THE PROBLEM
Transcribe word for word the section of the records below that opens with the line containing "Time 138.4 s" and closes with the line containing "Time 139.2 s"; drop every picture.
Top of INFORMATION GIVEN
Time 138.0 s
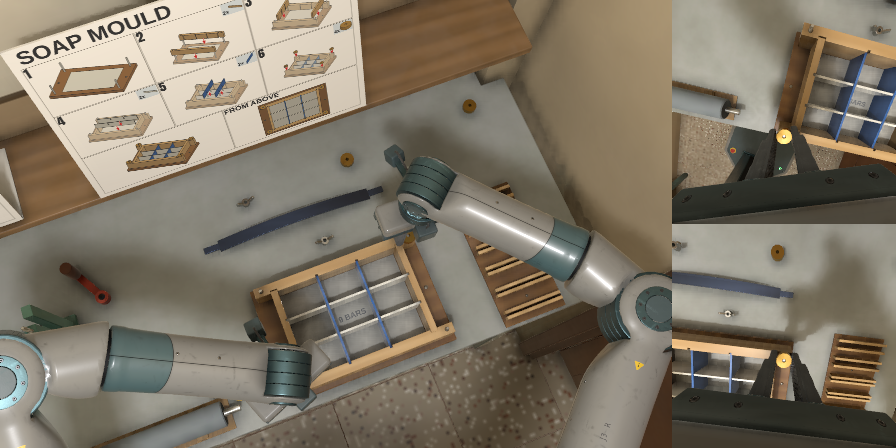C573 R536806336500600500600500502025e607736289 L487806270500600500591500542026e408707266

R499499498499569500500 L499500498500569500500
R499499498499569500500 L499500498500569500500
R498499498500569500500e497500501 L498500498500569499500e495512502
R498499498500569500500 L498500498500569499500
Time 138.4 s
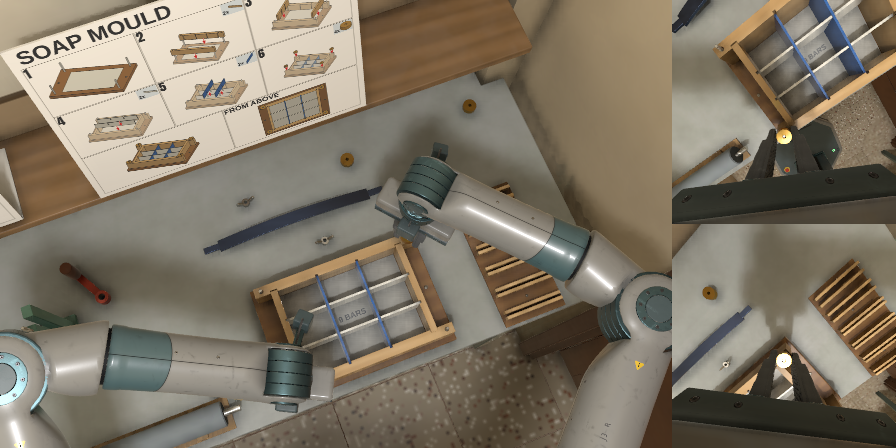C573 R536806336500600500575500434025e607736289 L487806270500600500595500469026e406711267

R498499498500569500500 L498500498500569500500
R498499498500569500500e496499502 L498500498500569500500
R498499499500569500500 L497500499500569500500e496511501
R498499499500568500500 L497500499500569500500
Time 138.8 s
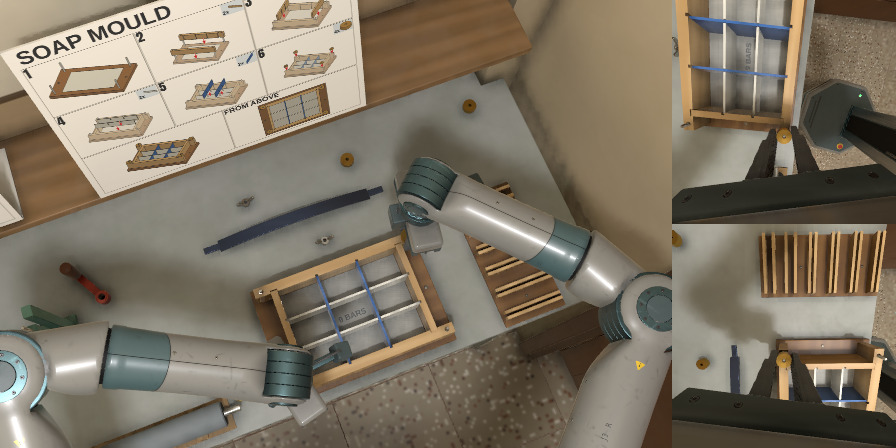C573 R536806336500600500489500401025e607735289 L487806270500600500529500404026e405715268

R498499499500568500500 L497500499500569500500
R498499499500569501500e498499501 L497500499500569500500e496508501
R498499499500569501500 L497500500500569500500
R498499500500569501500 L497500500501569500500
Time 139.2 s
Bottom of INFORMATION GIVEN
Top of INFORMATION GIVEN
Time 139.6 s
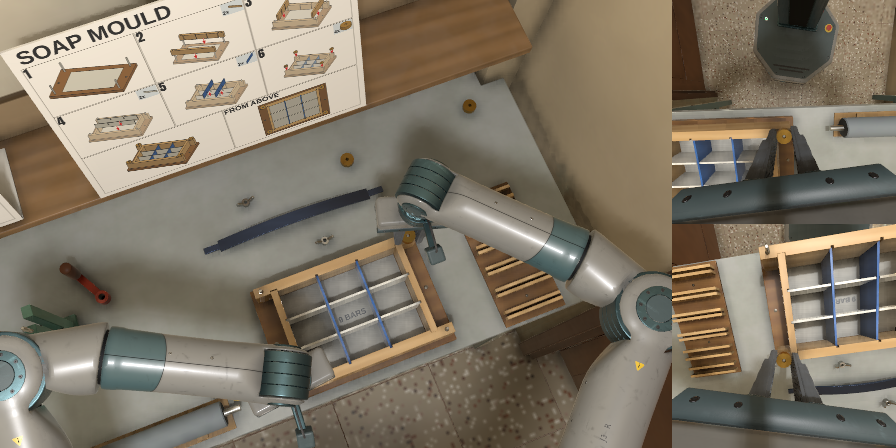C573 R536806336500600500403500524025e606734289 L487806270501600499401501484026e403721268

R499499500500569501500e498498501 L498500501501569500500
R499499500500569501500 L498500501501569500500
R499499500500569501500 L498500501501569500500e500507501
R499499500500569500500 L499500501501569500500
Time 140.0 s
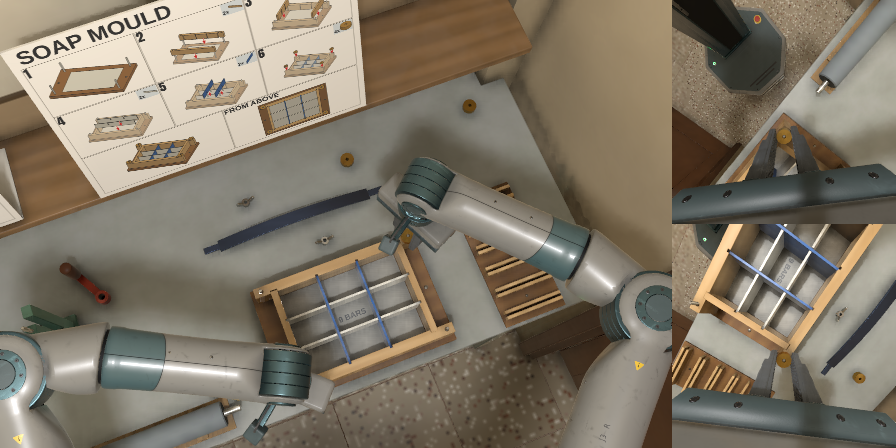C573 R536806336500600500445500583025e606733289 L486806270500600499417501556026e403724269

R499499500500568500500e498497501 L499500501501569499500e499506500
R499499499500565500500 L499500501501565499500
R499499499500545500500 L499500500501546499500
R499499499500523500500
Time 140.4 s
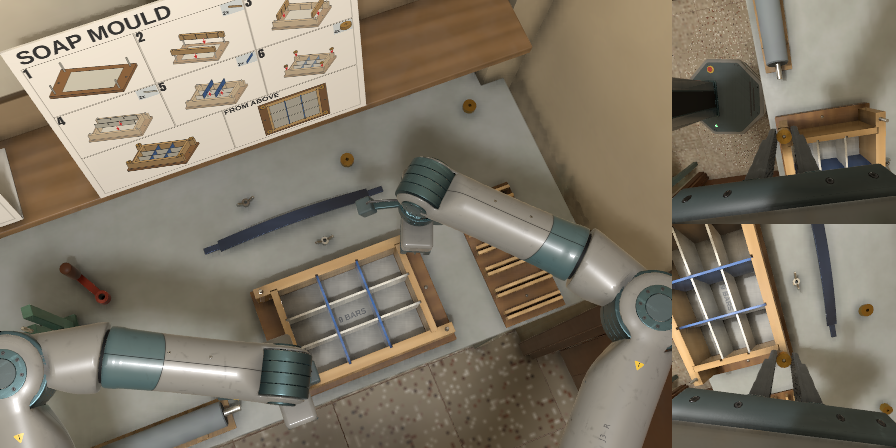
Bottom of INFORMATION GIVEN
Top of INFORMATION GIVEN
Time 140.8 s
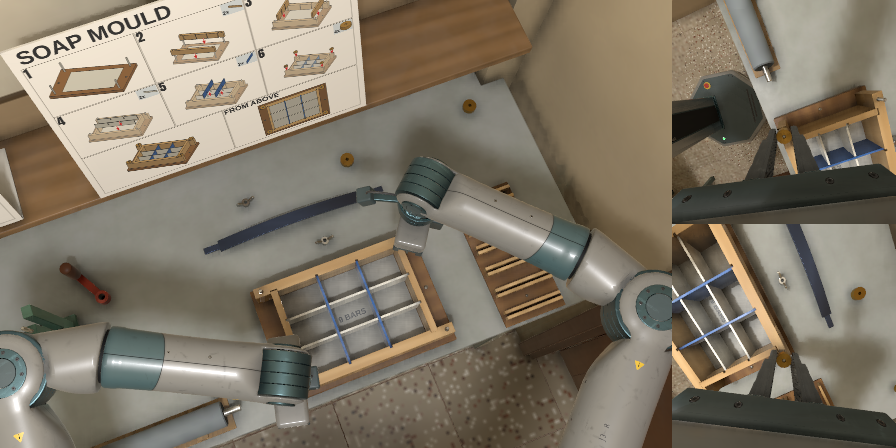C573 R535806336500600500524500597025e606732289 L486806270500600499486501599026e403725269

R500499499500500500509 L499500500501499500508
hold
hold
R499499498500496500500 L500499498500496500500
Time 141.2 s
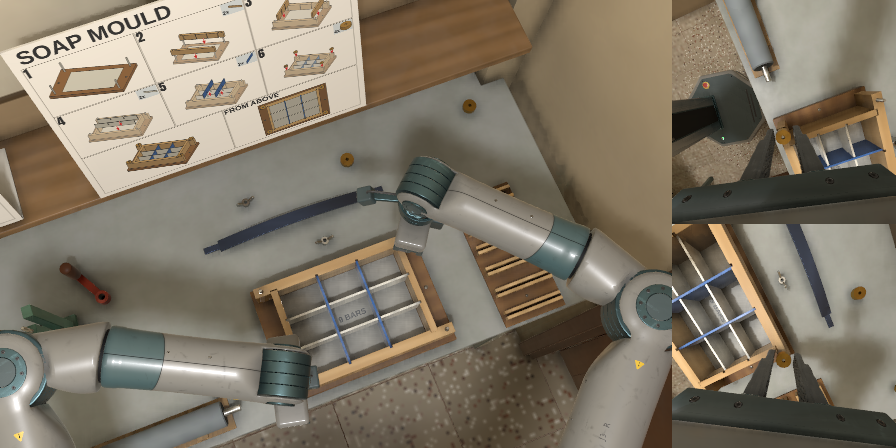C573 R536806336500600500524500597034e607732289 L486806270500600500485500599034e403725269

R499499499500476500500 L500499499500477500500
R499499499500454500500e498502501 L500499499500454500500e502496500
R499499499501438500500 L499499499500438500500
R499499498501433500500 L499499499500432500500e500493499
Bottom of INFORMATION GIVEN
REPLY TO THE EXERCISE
Time 138.4 s
C573 R536806336500600500575500434025e607736289 L487806270500600500595500469026e406711267

R498499498500569500500 L498500498500569500500
R498499498500569500500e496499502 L498500498500569500500
R498499499500569500500 L497500499500569500500e496511501
R498499499500568500500 L497500499500569500500
Time 138.8 s
C573 R536806336500600500489500401025e607735289 L487806270500600500529500404026e405715268

R498499499500568500500 L497500499500569500500
R498499499500569501500e498499501 L497500499500569500500e496508501
R498499499500569501500 L497500500500569500500
R498499500500569501500 L497500500501569500500
Time 139.2 s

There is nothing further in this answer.